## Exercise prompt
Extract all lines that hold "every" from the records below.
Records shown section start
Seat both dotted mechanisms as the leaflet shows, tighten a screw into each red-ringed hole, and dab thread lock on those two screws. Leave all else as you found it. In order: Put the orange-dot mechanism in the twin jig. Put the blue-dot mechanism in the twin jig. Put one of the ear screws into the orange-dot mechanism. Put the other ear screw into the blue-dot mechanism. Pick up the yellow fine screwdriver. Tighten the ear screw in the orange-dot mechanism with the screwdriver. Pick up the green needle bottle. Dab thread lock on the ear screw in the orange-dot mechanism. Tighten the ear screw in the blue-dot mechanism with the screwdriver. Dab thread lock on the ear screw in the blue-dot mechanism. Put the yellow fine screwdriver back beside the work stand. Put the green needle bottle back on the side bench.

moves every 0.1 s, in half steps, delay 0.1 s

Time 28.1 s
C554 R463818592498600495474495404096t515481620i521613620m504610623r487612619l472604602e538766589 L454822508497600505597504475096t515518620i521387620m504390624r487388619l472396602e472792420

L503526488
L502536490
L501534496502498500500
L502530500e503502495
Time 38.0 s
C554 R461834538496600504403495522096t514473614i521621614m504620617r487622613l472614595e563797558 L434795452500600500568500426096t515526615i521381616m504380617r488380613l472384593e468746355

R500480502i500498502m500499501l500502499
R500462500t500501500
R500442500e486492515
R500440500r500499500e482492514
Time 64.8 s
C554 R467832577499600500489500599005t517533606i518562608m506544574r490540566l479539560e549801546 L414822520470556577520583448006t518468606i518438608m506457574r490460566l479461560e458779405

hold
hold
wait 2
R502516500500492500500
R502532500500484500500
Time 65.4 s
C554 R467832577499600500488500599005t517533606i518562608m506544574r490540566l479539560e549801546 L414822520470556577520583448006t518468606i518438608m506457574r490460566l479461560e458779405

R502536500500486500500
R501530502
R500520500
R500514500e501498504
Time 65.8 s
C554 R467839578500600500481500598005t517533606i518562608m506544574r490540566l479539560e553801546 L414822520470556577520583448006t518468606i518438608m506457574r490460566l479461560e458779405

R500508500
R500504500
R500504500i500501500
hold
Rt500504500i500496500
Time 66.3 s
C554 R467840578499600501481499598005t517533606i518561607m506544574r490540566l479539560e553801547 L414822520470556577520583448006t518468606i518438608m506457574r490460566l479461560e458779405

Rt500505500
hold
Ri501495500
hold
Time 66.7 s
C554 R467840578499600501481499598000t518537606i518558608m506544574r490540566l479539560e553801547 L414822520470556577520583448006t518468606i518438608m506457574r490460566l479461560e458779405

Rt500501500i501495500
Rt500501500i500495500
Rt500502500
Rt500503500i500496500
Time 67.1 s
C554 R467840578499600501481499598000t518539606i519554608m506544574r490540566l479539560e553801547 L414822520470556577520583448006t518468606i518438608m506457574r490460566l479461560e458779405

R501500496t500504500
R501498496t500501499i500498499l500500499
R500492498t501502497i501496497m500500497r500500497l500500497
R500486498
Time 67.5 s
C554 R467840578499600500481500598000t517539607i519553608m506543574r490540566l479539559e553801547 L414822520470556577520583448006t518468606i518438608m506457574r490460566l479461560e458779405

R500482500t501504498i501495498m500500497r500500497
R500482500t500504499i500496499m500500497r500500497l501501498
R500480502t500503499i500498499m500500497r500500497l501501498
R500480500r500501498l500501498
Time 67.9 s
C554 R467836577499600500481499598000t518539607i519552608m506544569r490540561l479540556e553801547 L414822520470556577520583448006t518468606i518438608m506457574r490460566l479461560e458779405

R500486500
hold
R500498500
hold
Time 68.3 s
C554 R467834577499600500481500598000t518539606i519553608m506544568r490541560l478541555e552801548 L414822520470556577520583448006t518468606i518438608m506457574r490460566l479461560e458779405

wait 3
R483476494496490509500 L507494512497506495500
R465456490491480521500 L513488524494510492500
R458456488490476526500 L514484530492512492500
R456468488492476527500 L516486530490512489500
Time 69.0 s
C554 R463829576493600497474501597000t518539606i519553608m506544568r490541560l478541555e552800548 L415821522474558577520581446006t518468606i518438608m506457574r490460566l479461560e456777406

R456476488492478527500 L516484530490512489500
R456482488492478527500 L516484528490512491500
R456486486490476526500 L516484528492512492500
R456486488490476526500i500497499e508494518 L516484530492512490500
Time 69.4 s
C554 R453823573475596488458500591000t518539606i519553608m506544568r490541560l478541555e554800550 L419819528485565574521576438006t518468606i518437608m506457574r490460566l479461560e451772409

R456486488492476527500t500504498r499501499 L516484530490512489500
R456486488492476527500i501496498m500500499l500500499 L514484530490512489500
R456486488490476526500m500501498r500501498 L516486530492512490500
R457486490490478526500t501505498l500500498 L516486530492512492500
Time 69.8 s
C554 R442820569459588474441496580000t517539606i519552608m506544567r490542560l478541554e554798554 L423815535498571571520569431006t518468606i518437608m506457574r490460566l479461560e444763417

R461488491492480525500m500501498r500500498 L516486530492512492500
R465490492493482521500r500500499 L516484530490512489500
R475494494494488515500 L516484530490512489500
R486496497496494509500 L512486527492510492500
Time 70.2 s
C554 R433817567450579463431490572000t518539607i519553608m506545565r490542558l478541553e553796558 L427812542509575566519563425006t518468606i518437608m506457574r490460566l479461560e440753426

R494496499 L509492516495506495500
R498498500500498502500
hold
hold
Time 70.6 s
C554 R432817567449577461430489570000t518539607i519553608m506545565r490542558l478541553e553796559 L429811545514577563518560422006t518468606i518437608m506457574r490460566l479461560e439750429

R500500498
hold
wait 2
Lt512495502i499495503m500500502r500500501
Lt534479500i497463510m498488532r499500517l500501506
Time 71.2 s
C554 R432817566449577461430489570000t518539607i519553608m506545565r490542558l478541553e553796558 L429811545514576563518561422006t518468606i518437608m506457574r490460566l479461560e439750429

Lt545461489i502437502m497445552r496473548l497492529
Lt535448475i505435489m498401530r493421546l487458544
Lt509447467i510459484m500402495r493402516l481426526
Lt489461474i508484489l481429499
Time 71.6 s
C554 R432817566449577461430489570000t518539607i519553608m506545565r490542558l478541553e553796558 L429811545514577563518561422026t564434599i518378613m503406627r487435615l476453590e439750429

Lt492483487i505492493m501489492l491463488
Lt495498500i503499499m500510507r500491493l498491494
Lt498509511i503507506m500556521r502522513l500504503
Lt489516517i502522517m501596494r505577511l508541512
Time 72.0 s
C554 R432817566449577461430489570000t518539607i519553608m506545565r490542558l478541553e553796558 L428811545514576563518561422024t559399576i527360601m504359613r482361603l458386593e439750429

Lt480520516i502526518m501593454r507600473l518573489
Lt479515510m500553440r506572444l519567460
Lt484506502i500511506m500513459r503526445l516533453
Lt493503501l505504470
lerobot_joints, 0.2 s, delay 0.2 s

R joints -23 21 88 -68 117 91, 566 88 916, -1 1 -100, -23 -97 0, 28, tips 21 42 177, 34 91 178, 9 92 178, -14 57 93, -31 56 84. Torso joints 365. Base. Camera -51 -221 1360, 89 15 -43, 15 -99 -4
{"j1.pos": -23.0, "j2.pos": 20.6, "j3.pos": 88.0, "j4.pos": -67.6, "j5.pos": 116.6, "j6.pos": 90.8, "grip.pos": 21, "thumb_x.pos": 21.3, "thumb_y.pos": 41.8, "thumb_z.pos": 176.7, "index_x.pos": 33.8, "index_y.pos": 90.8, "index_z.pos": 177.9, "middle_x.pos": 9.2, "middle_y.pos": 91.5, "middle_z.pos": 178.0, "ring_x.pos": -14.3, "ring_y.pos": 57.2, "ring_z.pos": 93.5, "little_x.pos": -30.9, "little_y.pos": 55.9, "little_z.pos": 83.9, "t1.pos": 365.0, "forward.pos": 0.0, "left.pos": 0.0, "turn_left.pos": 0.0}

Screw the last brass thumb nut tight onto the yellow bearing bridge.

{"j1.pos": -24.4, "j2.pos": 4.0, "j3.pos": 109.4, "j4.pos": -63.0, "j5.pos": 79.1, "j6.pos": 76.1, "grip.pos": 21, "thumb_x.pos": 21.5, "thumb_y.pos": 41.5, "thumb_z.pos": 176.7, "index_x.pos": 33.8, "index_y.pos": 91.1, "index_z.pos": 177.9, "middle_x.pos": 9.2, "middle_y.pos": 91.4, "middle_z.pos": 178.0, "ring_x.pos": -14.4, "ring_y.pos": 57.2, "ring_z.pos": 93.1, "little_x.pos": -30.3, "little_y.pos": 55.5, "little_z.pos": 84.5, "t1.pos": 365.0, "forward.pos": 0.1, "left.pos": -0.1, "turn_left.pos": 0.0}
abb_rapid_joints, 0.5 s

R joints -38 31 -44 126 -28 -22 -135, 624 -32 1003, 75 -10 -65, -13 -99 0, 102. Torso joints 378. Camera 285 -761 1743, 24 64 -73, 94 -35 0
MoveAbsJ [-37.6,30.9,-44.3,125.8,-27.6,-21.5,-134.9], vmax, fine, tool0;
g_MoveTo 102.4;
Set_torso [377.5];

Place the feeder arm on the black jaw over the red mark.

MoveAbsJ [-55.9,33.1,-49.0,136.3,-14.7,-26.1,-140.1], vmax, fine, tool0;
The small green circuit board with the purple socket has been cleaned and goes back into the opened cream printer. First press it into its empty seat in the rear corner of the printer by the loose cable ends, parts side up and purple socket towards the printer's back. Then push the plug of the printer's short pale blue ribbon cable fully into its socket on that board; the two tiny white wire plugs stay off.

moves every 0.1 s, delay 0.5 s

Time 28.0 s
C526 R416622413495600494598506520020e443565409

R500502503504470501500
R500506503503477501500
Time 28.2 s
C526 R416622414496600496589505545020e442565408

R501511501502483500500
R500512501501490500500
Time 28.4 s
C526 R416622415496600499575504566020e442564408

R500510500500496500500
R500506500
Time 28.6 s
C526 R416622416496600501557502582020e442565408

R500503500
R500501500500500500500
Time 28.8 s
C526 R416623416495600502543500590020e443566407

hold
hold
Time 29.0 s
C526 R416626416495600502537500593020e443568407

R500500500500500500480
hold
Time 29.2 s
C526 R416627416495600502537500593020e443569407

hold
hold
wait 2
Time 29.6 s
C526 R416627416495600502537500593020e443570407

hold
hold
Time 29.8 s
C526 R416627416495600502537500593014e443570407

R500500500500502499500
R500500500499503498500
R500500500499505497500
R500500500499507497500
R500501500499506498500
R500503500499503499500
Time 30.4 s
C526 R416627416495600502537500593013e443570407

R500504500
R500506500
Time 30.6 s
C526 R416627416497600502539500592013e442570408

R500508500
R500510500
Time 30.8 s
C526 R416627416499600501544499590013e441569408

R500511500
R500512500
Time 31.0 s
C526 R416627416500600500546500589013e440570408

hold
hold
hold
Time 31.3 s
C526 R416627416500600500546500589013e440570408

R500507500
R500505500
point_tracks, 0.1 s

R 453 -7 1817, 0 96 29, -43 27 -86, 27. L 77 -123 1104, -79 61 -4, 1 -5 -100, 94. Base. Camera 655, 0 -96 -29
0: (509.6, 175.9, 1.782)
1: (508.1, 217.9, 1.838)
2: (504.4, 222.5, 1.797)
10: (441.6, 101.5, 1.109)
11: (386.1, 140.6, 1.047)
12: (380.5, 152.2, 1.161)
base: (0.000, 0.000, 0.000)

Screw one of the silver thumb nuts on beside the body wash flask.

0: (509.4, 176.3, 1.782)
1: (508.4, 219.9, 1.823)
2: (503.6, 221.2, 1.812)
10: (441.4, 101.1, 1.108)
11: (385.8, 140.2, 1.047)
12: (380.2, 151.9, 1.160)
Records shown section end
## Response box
moves every 0.1 s, in half steps, delay 0.1 s
moves every 0.1 s, delay 0.5 s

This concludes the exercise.